The safeguard of administrative oversight. This is achieved by restoring the articles of the original draft that gave an oversight role to the medical committee set up at the Ministry of Public Health, with some fundamental amendments to make it more effective. The aim of these amendments is to define the committee’s composition and process of appointment of its members, period of service, remuneration, as well as granting the newly recognized associations of mental patients and their families a seat on the committee. Without such clarifications, the committee would probably remain a formality without substance;

The safeguard of internal supervision within the health institutions. The Legal Agenda called for restoration of articles in the original draft -after amending them- that stipulated the creation of ethical committees inside medical institutions. Amendments included the stipulation that membership of the committee include the director of the institution and a representative of the associations of mental patients and their families. This monitoring mechanism would be strengthened by making the medical institution (which is not mentioned in the current law in any way) responsible for any failure to implement the law; and

Accountability and criminal penalties. In the original draft, penalties were confined to cases where a mental patient's weakness has been exploited in certain ways in order to compel the patient to carry out criminal acts or particular acts. In other words, the draft law does not mention any penalties for violating the principles or rights that are enshrined in it.

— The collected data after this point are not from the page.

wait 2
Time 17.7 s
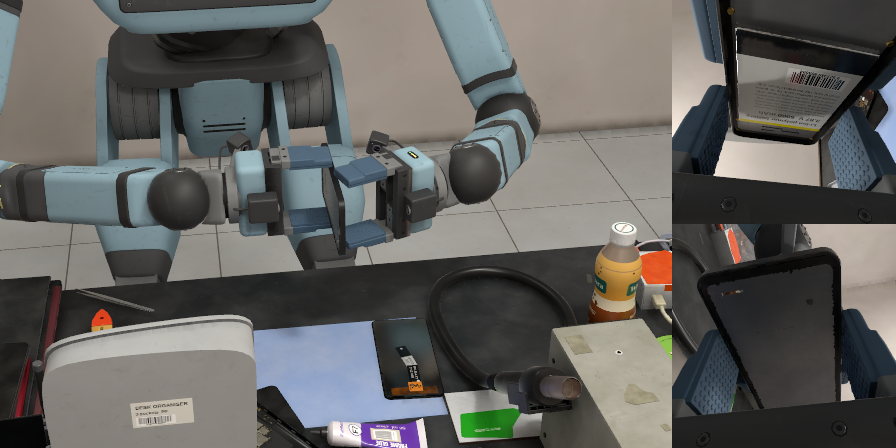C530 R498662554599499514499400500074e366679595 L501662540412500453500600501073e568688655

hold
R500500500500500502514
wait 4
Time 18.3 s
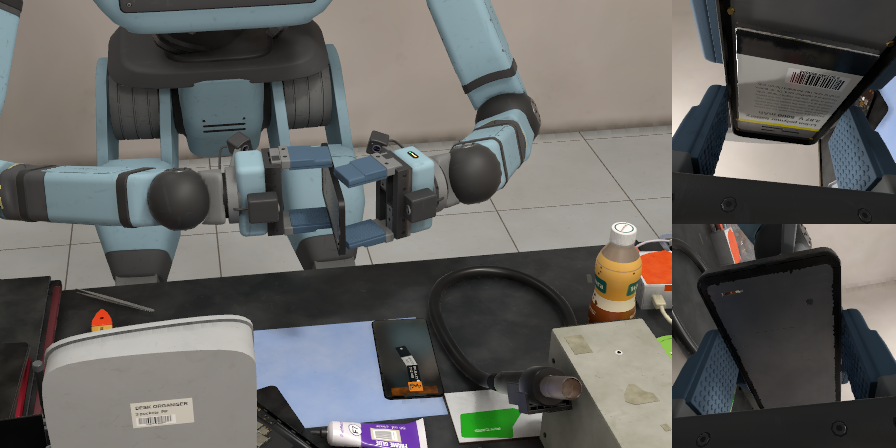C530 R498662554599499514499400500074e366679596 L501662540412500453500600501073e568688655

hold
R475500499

In view of this, The Legal Agenda has submitted proposals to penalize some violations of the provisions of the draft law, including arbitrary acts by authorities that the law is expected to endorse. To this end, several of these acts have been criminalized, most notably from our point of view, writing medical reports that are overtly misleading about someone's mental state in order to have them admitted, kept in an institution, or released from an institution. The proposals would also make it a crime to manage medical institutions that admit patients for compulsory treatment, or keep them detained in cases not sanctioned by this law.

This article is an edited translation from Arabic.

 

[1] See: Malak Makki’s, “Mental Health, a Draft Law to Protect Patients”, As-Safir Newspaper, April 8, 2013,
[2] See: Nizar Saghieh’s, “Interpreting Lebanon’s Law Against Domestic Violence: Jurisprudence as Legal Reform”, The Legal Agenda website, June 30, 2014.